Three-Dimensional Paper-Based Microfluidic Analytical Devices Integrated with a Plasma Separation Membrane for the Detection of Biomarkers in Whole Blood

Paper-based microfluidic analytical devices (mu PADs) have recently attracted attention as a point-of-care test kit because of their low cost and nonrequirement for external forces. To directly detect biomarkers in whole blood, however, they need to be assembled with a filter such as a plasma separation membrane (PSM) because the color of the blood cells interferes with the colorimetric assay. However, this assembly process is rather complicated and cumbersome, and the fluid does not uniformly move to the detection zone when the adhesion between the paper and PSM is not perfect. In this study, we report a simple three-dimensional (3D) printing method for fabricating PSM-integrated 3D-mu PADs made of plastics without the need for additional assembly.

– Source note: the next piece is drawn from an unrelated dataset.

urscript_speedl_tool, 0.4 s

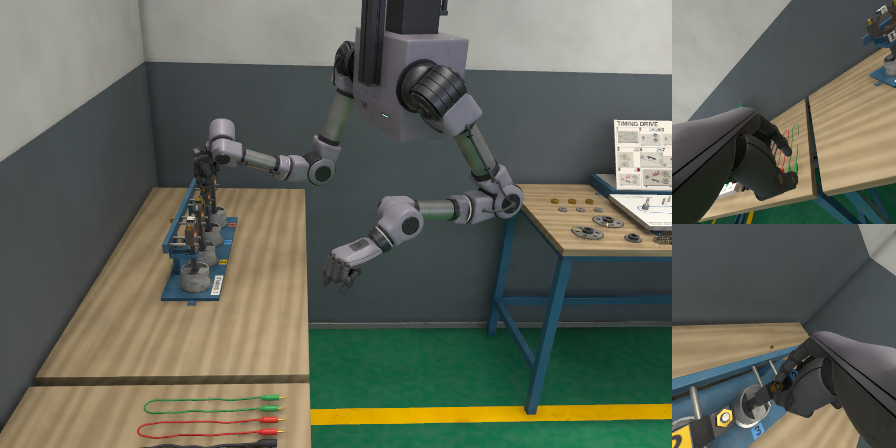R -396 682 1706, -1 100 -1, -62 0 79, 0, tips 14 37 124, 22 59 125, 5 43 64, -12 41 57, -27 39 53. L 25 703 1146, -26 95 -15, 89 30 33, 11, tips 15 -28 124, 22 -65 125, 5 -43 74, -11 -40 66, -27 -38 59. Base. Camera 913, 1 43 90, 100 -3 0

In detail, PSM was coated with parylene C to prevent its dissolution from organic solvent during 3D printing. Then, the coated PSM was superimposed on the paper. Detection zones and a reservoir were printed on the paper and PSM via liquid photopolymerization, using a digital light processing printer. The limit of detection of the PSM-integrated 3D-mu PADs for glucose in whole blood was 0.3 mM, and these devices demonstrated clinically relevant performance on diabetes patient blood samples. Our 3D-mu PADs can also simultaneously detect multiple metabolic disease markers including glucose, cholesterol, and triglycerides in whole blood. Our results suggest that our printing method is useful for fabricating 3D-mu PADs integrated with PSM for the direct detection of biomarkers in whole blood.